Search query excluding "The" from values

Question

bleedi 3 Junior Poster in Training

14 Years Ago

Hey!

I've got a SELECT query which fetches rows based on a search string using LIKE command. I was wondering, how could I make it to skip "The " from the beginning of the value?

For example, I have TV series listed in the database, like "Futurama", "The Office", "The Friends" and "The Simpsons". Now, if I want to search with a string "F", how can I make it to exclude the "the" from the beginning so I could have a resultset of "Futurama" and "The Friends"?

My current query is like this:
"SELECT name FROM series WHERE name LIKE 'word%' ORDER BY name"

I know it could be done by changing 'word%' to '%word%', but then I would get other kinds of results too, like, from the example, "The Office". :)

mysql

4 Contributors
8 Replies
182 Views
19 Hours Discussion Span
Latest Post 14 Years Ago Latest Post by d5e5

Borzoi 24 Posting Whiz

14 Years Ago

Why would you not want to use %word% ? With your way, if you have something like "Harry Potter and the Chamber of Secrets" and the person searches for "Chamber of Secrets" then no result would be returned.

If you have code to ignore "The" every time, then if someone searches for "The Simpsons" nothing would be returned as you are ignoring "The" from the database.

Also, if I'm not mistaken, smantscheff's code will only replace "The " and not "the " and since small words such as "the", "a", "and" etc. are supposed to be in lowercase when in titles, it shouldn't replace those.

d5e5 109 Master Poster

14 Years Ago

Why would you not want to use %word% ? With your way, if you have something like "Harry Potter and the Chamber of Secrets" and the person searches for "Chamber of Secrets" then no result would be returned.
If you have code to ignore "The" every time, then if someone searches for "The Simpsons" nothing would be returned as you are ignoring "The" from the database.
Also, if I'm not mistaken, smantscheff's code will only replace "The " and not "the " and since small words such as "the", "a", "and" etc. are supposed to be in lowercase when in titles, it shouldn't replace those.

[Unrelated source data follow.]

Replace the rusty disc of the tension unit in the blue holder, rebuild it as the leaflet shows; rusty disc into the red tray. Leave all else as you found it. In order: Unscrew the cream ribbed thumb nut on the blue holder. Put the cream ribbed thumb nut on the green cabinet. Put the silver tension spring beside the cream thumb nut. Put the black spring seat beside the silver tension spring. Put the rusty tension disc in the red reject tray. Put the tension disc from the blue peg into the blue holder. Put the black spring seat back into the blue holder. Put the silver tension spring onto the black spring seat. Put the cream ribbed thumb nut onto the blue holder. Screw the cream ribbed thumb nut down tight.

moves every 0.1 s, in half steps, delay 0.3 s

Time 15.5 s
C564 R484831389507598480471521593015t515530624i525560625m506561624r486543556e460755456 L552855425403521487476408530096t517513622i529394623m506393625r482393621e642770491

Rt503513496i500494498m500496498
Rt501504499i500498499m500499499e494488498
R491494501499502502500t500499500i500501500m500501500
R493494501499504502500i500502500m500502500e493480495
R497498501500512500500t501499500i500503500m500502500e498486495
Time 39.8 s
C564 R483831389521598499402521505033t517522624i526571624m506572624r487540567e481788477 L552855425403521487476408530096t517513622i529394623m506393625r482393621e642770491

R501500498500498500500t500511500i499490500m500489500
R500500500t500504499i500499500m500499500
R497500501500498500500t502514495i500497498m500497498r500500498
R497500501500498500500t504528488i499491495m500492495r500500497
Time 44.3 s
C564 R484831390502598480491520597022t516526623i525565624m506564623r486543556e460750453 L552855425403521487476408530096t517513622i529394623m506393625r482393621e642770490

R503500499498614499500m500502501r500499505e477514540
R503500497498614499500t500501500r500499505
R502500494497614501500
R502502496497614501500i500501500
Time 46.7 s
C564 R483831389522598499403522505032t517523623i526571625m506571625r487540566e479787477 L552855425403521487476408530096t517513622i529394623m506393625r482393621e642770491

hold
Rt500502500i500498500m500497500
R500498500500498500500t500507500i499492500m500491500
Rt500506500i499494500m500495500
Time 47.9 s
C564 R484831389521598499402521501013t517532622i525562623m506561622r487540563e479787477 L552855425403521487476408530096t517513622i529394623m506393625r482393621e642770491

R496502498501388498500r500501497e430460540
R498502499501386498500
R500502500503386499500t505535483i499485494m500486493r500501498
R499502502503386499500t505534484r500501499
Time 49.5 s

CREATE TABLE IF NOT EXISTS `test` (
  `name` varchar(255) DEFAULT NULL
) ENGINE=MyISAM DEFAULT CHARSET=latin1;

INSERT INTO `test` (`name`) VALUES
('Futurama'),
('The Office'),
('The Friends'),
('The Simpsons'),
('Harry Potter and the Chamber of Secrets');
SELECT name
FROM `test`
WHERE name
RLIKE '[[:<:]]F'
OR name
RLIKE 'Chamber of Secrets';

This gives the following output:

+-----------------------------------------+
| name                                    |
+-----------------------------------------+
| Futurama                                | 
| The Friends                             | 
| Harry Potter and the Chamber of Secrets | 
+-----------------------------------------+

Reply to this topic

Be a part of the DaniWeb community

We're a friendly, industry-focused community of developers, IT pros, digital marketers, and technology enthusiasts meeting, networking, learning, and sharing knowledge.

smantscheff 265 Veteran Poster · Answer 1 · 2010-11-19T15:09:24+00:00

You could use the replace function:

SELECT name FROM series WHERE replace(name,'The ','') LIKE 'word%' ORDER BY replace(name,'The ','')

This would also replace "The" if it is somewhere in the string. To avoid that (and with no pattern matching replace function in MySQL) you could either write a function which does the replacement only at the start, or you can insert a marker for the start of the string:

SELECT name FROM series WHERE replace(concat('~',name),'~The ','') LIKE 'word%' ORDER BY replace(name,'The ','')

(Not tested)

bleedi 3 Junior Poster in Training · Answer 2 · 2010-11-19T16:04:02+00:00

Thanks for the answers. The first one isn't that helpful, since "the" is quite nice word to have in the middle of strings.

The second one is nice, but doesn't that mess up the rows without "the" in the beginning?

smantscheff 265 Veteran Poster · Answer 3 · 2010-11-19T16:27:13+00:00

The solution might use a little bit refining. How about this one:

create table test (textfield varchar(255));
insert into test values ('The Opera'), ('Opera, The'), ('My Opera' );
select * from test where textfield rlike "^(The )?opera";

+------------+
| textfield  |
+------------+
| The Opera  |
| Opera, The |
+------------+

bleedi 3 Junior Poster in Training · Answer 4 · 2010-11-19T16:30:38+00:00

That seems to be OK, thanks for your effort. :)

I ended up making a java snippet which decides whether to call only the "plain name" query, or to call "The + "name"" query. The snippet chooses the correct query by boolean value. :)

smantscheff 265 Veteran Poster · Answer 5 · 2010-11-19T22:43:26+00:00

I don't find this regex character class [:<:] in the docs - what does it mean?

d5e5 109 Master Poster · Answer 6 · 2010-11-20T03:37:37+00:00

I don't find this regex character class [:<:] in the docs - what does it mean?

It means 'start-of-word boundary'. I wanted to search on upper-case 'F' but RLIKE doesn't have a case-sensitive mode, so I looked for a way to specify 'F' only when it starts a word. It's kind of buried in the docs at http://dev.mysql.com/doc/refman/5.1/en/regexp.html Scroll down to where it says

[[:<:]], [[:>:]]
These markers stand for word boundaries. They match the beginning and end of words, respectively. A word is a sequence of word characters that is not preceded by or followed by word characters. A word character is an alphanumeric character in the alnum class or an underscore (_).